CURRITUCK COUNTY, N.C. (WAVY) — For a nursing mom, finding a designated nursing area is great. But CeCe Jarvis found one at the Currituck Family YMCA that wasn’t all that sanitary.
Jarvis took her older daughter to swim lessons Tuesday and said she was excited to see a nursing area sign.
“Then my daughter opened the door, and it was a bathroom with the chair next to the potty, and it was a folding chair,” she said.
Jarvis nursed her older daughter, Evie, in bathrooms. She refuses to do that this time around with six-month-old Danie.
“I was shocked and kind of disgusted by it,” she said. “It got to the point where we started getting worked up about it and started getting more and more angry.”
Jarvis’s photo of the nursing area made its way to WAVY’s Facebook page. 10 On Your Side asked a breastfeeding advocate with Eastern Virginia Medical School where the YMCA went wrong.
“They did provide a chair and they did provide a room with a door that locked,” said Amy Paulson, an insructor with the Consortium for Infant and Child Health (CINCH). “Where they got it wrong was, there’s a toilet in there, and the chair is beside the toilet.”
A spokesperson for the YMCA said staffers set up a new, temporary nursing area in an executive office. They also called Paulson to do a walk-through and help them set up a permanent, more comfortable nursing area.
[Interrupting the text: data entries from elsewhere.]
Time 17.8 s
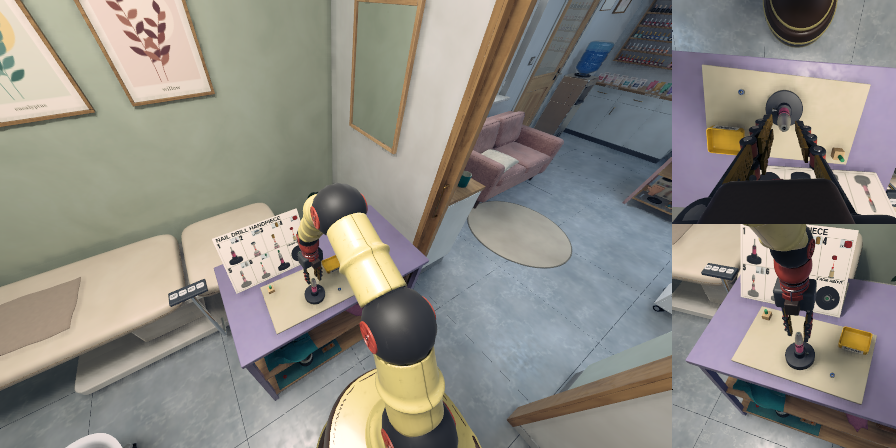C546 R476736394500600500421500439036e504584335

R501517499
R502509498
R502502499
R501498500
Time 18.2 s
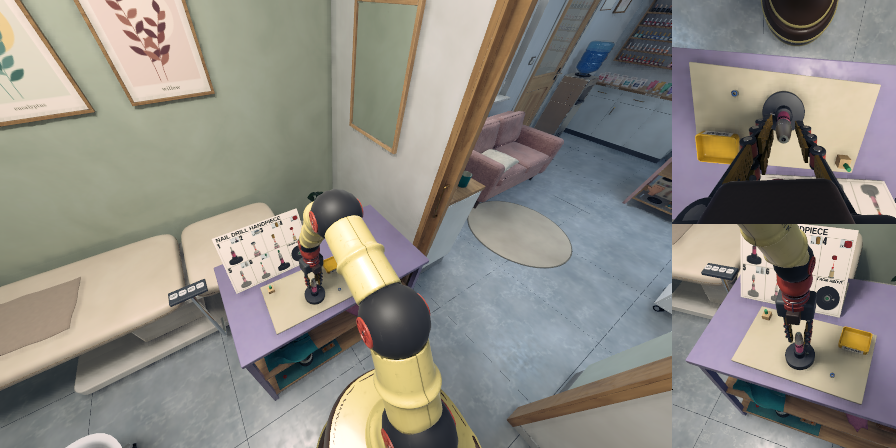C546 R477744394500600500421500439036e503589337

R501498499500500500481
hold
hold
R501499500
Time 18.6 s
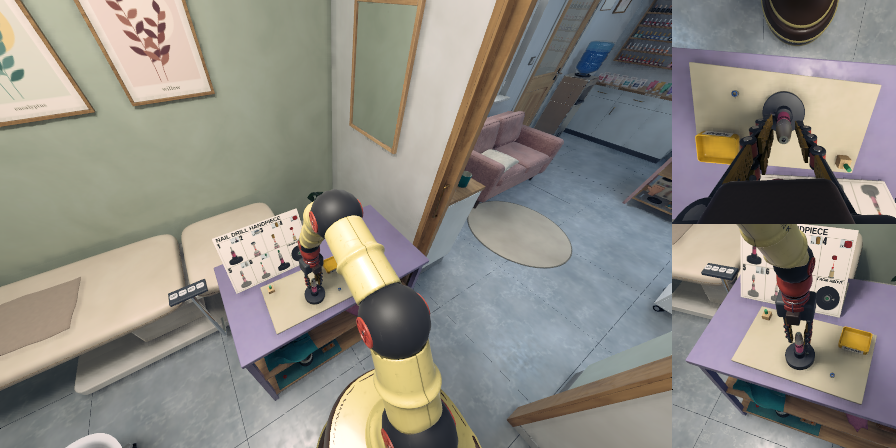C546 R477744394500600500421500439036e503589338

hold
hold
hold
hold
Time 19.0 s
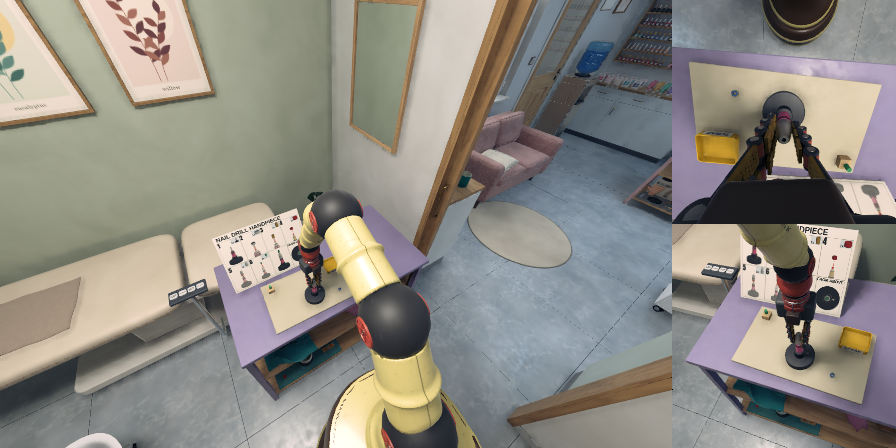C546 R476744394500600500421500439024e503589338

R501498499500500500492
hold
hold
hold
“It is our goal to provide a safe and comfortable area for mothers to breast feed,” said a post from the Currituck Family YMCA’s Facebook account. “We agree this was not the best solution. We hear your concerns and have made the appropriate changes.”
Jarvis believes public pressure helped the YMCA act quickly, and says she’s happy mothers who wish to nurse in private will now have a comfortable space. Both Paulson and Jarvis hope the attention brought on by the photo will help other businesses learn from the YMCA’s mistake.
Paulson has worked with the YMCA in Virginia to create nursing areas and an environment friendly to breastfeeding moms, and says this was likely a matter of staffers in North Carolina not getting that same education.
“I think it could be looked at very negatively, and I don’t want to happen. The reaction is sometimes, ‘I don’t want to get in the news for having done it wrong, so I’m not going to do it at all,’” Paulson said. “The real story is, we need more nursing rooms, we need more appropriate spaces. Let’s applaud the places that are making an attempt.”